Thomas, R-Calif., put forward a plan that would deliver $550 billion in tax cuts in a 10-year span, the same figure Bush is pushing.
But Thomas' bill would not totally eliminate the tax on stock dividends, as Bush wants.
Instead, Thomas would reduce the tax on all capital gains and apply the lowered capital gains tax rate to dividend income.
For dividend income, the net effect would be to reduce taxation, but not eliminate it. Meanwhile, all taxpayers who had capital gains of any kind would get a tax cut.
The bill also would give business owners more generous tax breaks for equipment purchases and for depreciation than Bush initially proposed, McCrery said.
The bill retains most of the other features of the Bush plan, including acceleration of cuts in income tax rates, a higher child credit and speeding up relief from the "marriage penalty" that falls on some two-earner households.
McCrery said the size of most of those specific cuts has been pared down from Bush's initial proposal.
That's because the House's fiscal 2004 budget makes room for $550 billion in tax cuts in 10 years, while Bush originally requested $726 billion.
The full House is expected to vote Friday on the Ways and Means Committee's bill.
The Senate's budget is a more severe cutback, projecting the tax cuts will be no more than $350 billion over 10 years.
Senate Finance Committee member John Breaux, D-La., was instrumental in passing that lower target, saying a larger tax cut would cause a dangerous rise in the federal deficit.
McCrery spoke Tuesday at a rally arranged by Citizens for a Sound Economy, a business-backed and anti-tax group.
McCrery urged them to simplify their lobbying message and concentrate on the overall size of the tax-cut package rather than its individual parts.
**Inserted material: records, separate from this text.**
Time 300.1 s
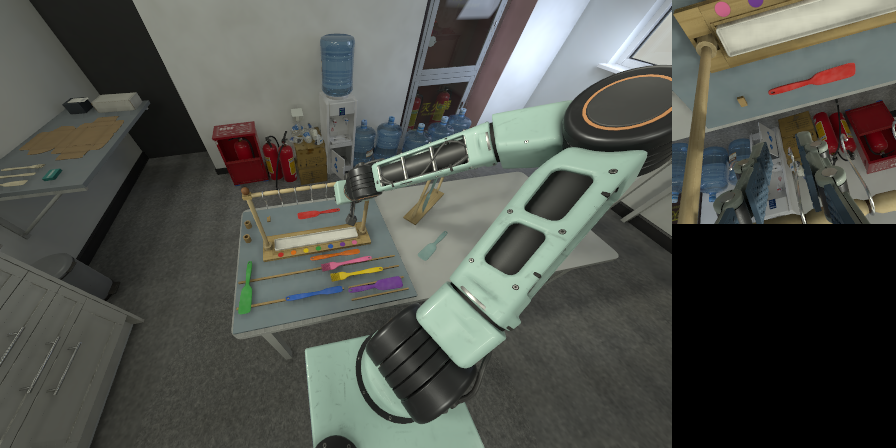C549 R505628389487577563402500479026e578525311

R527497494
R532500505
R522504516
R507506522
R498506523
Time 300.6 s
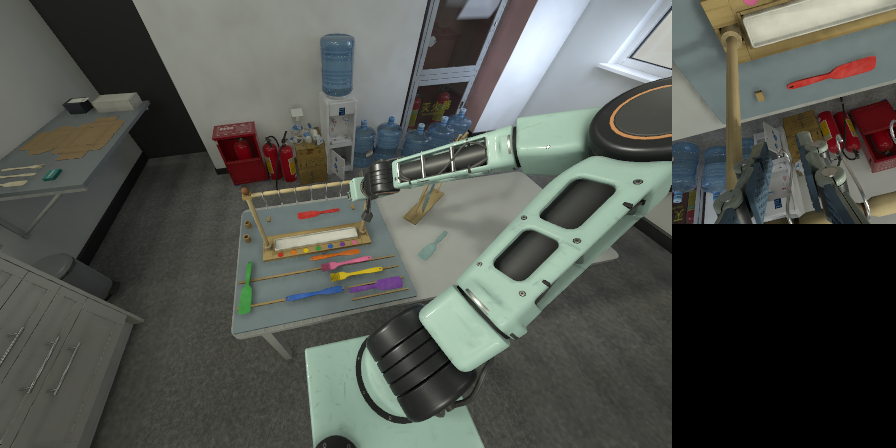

"It's important we get the largest possible tax-cut number," he said.
"If the number is not high enough, there simply will not be enough impact on the economy."
The difference between the Senate's $350 billion tax-cut target and the House's $550 billion won't significantly influence the short-term deficit, but will affect tax policy, McCrery said.
"It's more important that we have a tax policy that you and other business people know is going to be there for the next 10 years," he said.
In the Senate on Tuesday, Democratic leader Tom Daschle, R-S.D., proposed legislation leaning more to middle- and low-income taxpayers than to upper-income investors.
Among other things, the Daschle bill would give a $300 wage tax credit to every worker, increase the child-tax credit, accelerate marriage-penalty relief and give small businesses a 50 percent tax credit for providing employee health insurance.
It also gives $40 billion in economic aid to state governments.
Simultaneously, the Republican chairman of the Finance Committee - Iowa's Chuck Grassley - released parts of his own proposal, including a phased reduction in the dividend tax.
Breaux's press secretary, Bette Phelan, said Breaux hasn't made a commitment to Daschle's bill and is "much more focused on what's unfolding at the Finance Committee."